Cosa sta sotto? Quello a cui assistiamo è un cambiamento profondo e una rottura con il passato senza precedenti.
“Noi non sappiamo raccontare perché non sappiamo come si costruisce l’individualità in una società complessa – spiega Carlo Sorrentino, professore ordinario del dipartimento di scienze politiche e sociali dell’Università di Firenze. E continua – Non sappiamo creare relazioni con gli sconosciuti. E così i media raccontano le storie attraverso l’eccezionalità, il sensazionalismo. Ma il discorso dell’uomo che morde il cane, come si dice in gergo, non funziona più e i media sono sempre più consapevoli che raccontano storie sempre meno interessanti e sempre più consapevoli di vivere in crisi di credibilità. Avere un buon giornalismo e una buona informazione è un problema di democrazia. Il mondo è molto più denso di come appare e non può essere banalizzato dal racconto dell’eccezionale. Occorre cambiare il paradigma. Siamo in un ritardo paradigmatico – conclude il professore -. I media devono imparare ad allearsi con i cittadini”.

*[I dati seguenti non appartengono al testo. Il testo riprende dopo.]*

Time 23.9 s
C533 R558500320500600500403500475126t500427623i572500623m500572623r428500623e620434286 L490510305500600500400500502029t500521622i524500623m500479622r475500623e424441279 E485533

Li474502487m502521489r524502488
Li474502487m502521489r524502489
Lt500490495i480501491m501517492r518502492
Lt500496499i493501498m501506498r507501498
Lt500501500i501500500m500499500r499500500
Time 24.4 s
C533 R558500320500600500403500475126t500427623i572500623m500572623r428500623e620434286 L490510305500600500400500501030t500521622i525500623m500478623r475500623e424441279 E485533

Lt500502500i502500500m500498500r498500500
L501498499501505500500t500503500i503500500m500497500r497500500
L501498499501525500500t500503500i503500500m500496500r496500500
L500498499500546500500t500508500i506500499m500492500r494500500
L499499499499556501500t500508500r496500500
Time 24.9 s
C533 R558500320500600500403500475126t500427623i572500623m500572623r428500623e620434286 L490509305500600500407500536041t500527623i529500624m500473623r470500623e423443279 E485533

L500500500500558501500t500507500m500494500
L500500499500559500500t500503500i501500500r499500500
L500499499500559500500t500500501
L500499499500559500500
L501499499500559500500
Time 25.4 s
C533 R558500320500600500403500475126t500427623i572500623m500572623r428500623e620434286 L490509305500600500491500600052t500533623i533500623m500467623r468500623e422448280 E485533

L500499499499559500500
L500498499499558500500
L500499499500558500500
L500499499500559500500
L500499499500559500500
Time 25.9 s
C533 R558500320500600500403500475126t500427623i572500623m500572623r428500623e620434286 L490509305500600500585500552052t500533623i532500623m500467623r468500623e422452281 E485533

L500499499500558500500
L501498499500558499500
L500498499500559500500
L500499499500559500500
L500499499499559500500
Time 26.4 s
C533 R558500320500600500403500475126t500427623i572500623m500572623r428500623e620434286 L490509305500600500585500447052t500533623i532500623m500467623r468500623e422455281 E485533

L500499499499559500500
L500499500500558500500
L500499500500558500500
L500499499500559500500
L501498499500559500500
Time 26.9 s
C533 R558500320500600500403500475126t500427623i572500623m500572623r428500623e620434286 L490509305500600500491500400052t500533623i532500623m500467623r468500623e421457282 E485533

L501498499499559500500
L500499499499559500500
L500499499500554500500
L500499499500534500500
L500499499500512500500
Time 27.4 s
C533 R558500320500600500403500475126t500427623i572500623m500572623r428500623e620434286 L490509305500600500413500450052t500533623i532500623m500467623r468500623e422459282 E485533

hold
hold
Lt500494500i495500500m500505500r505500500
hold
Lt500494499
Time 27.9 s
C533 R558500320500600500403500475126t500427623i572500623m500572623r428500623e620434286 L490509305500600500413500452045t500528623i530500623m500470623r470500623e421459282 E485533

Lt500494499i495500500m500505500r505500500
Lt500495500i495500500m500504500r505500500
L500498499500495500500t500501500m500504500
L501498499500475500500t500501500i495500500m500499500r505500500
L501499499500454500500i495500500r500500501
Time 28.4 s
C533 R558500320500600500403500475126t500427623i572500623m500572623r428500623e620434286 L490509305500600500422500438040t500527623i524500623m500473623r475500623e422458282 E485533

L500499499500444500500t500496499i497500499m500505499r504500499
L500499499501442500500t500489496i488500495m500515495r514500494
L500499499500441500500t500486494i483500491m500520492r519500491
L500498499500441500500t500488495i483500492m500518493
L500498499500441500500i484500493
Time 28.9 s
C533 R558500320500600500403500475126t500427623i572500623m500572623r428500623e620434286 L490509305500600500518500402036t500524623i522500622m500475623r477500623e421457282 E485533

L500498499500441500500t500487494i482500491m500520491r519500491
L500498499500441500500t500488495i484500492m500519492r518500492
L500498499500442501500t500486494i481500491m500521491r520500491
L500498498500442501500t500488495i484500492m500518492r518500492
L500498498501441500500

La novità è che i nuovi media ci danno una grande opportunità: quella di coinvolgere le persone e di farlo in modo diverso.
Come comunicatore e fundraiser sono consapevole che vi sia bisogno di altro e forse anche di una battuta di arresto. Occorre pensare seriamente e attentamente a come stiamo comunicando i nostri progetti di missione.
Abbiamo il dovere di comunicare bene il bene e abbiamo il dovere, sacrosanto, di essere ragionevoli.